Another way is to strengthen local farming systems in vulnerable regions. Developing country governments and foreign aid donors devote considerable resources to this goal. “We can support smallholder farmers to plant more drought-resistant crops and diversify their food sources,” says Moores. “We can also support poor communities to build their livelihoods and increase income which, in turn, increases their ability to afford food.”
And when shocks to a region’s food supply are large enough to trigger a crisis, early intervention is crucial. The United Nations Office for the Co-ordination of Humanitarian Affairs is mandated to co-ordinate the efforts of aid agencies when there is extreme need. The humanitarian operations of the UN and the many non-government relief organisations rely on the financial support of donor nations and the public.
How could Australia help?
When this century’s worst food emergency so far hit Somalia in 2011, Australia was among the world’s top five country donors in absolute terms and relative to gross domestic product. Most of Australia’s emergency relief contribution was channelled through UN agencies, including the World Food Programme. “At that time, Australia really showed moral leadership and was a global leader in the fight against famine, even though Somalia was very far from our shores,” says Moores.
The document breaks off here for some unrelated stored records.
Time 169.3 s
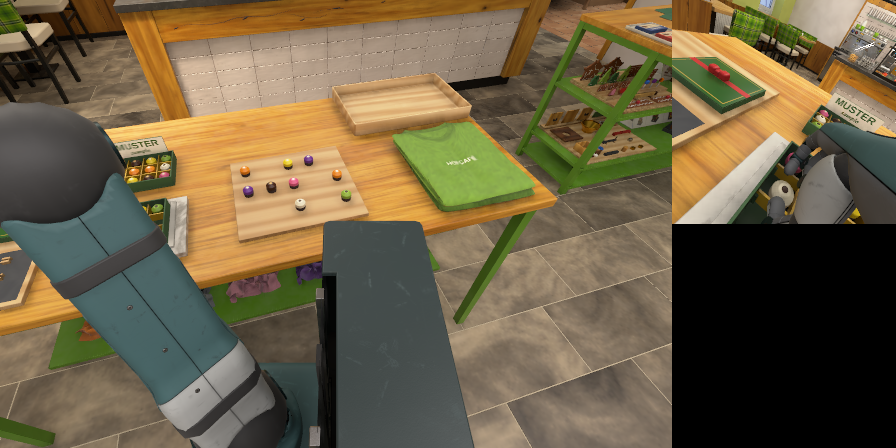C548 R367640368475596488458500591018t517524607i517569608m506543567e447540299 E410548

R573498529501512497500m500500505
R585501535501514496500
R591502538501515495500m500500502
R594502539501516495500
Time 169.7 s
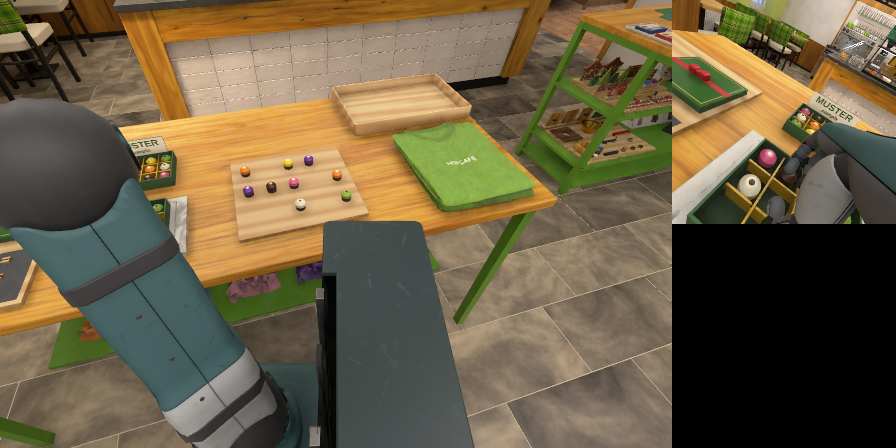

“Australia has the ‘best-in-class’ expertise in agricultural research and … improving the resilience of farmers.”
Australia’s strong tradition of agricultural research in a range of climate zones, including dry-land farming, means we have valuable expertise to share with nations well beyond the immediate region. “Australia has the best-in-class expertise in agricultural research and strengthening food systems and improving the resilience of farms and farmers,” says Moores.
But overseas aid spending was cut back in the past decade and became more narrowly targeted at our immediate region, especially the Pacific. Moores says Australia was “asleep at the wheel” during the current global food security crunch. “We’ve been warning about this hunger crisis for over a year now and advocating for Australia to step up,” he says. “What’s needed is a rapid emergency response in the short term to prevent famine, but then a longer-term effort to address the underlying drivers of food insecurity. There is no place for famine in the 21st century.”
With so many people now going hungry, aid agencies are calling on the Albanese government to increase funding to tackle global food security challenges in the next federal budget.